Trends in Psychiatry and Psychotherapy (Jul 2020)

The effectiveness of mindfulness-based cognitive therapy for reducing rumination and improving mindfulness and self-compassion in patients with treatment-resistant depression

  • Aliakbar Foroughi,
  • Kheirollah Sadeghi,
  • AliAkbar Parvizifard,
  • Arash Parsa Moghadam,
  • Omran Davarinejad,
  • Vahid Farnia,
  • Ghazale Azar

DOI
https://doi.org/10.1590/2237-6089-2019-0016
Journal volume & issue
Vol. 42, no. 2
pp. 138 – 146

Abstract

Read online

Abstract Introduction Depression is one of the most important psychiatric disorders, and the rate of recurrence is high. The heavy cost burden of depression is probably due to treatment-resistant depression. The purpose of this study was to determine the effectiveness of mindfulness-based cognitive therapy (MBCT) in patients with treatment-resistant depression (TRD). Method The present study was a quasi-experimental study conducted with twenty-four patients with treatment-resistant depression.
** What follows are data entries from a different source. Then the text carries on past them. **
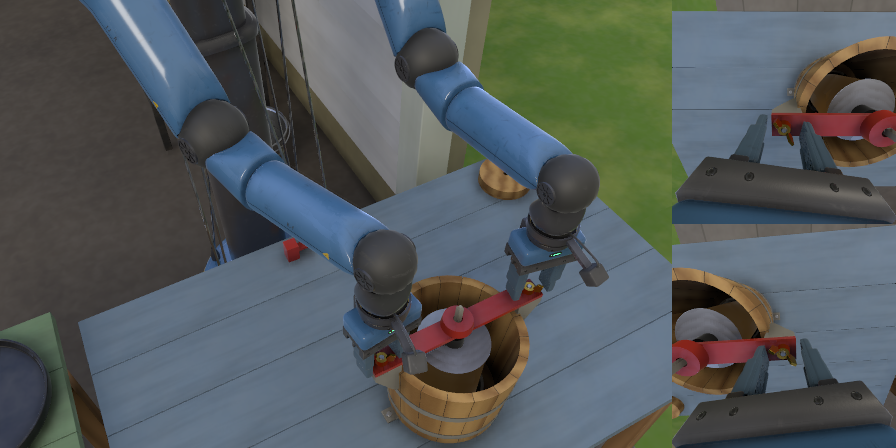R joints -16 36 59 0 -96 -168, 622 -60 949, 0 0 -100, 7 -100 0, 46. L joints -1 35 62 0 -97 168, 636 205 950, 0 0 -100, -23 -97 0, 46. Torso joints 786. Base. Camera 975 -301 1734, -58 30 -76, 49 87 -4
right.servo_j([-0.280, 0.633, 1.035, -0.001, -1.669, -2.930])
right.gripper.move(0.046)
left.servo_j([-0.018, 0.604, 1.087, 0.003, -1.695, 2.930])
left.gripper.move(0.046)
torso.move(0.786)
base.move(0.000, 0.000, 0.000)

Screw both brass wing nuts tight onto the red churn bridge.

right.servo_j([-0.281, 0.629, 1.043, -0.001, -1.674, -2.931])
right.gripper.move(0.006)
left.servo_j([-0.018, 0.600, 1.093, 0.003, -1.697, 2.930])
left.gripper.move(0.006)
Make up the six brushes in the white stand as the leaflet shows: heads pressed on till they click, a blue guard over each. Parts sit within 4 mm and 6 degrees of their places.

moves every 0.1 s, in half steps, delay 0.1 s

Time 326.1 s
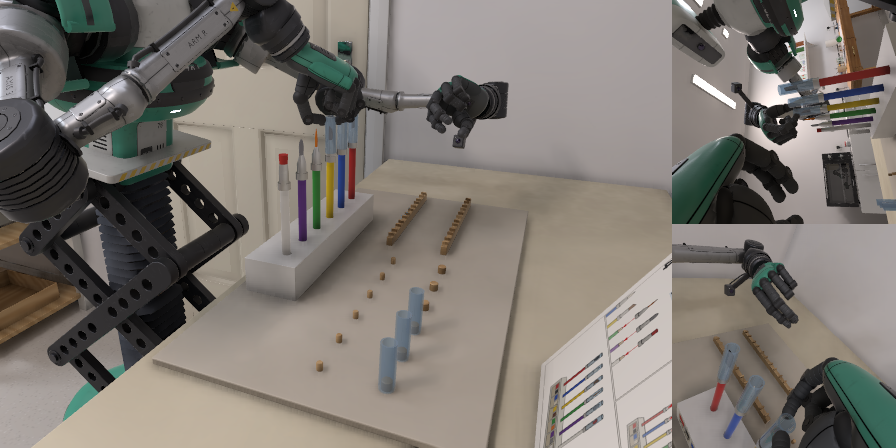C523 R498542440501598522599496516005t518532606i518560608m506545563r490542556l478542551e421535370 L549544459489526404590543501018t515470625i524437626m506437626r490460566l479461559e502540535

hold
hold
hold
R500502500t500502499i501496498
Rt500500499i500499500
Participants were selected by purposive sampling and randomly assigned to two groups, an experimental group and a control group. The experimental group received MBCT and antidepressants, while the control group received antidepressants only. The Hamilton and Beck Depression Inventory, Self-Compassion Scale, Thought Rumination Scale, and Mindfulness Scale were administered. The treatment program was conducted in eight sessions; with a follow-up period of one month subsequent to treatment termination. Data were analyzed using descriptive statistics (mean and standard deviation) and inferential statistics (analysis of variance for repeated measures and Bonferroni’s post-hoc test). Results The results showed that MBCT significantly reduced depression and ruminative thinking in the experimental group and also improved mediators such as mindfulness and self-compassion. Patients maintained gains over the one month follow-up period (p < 0.01). Conclusion The present study provides additional evidence for the effectiveness of MBCT for TRD.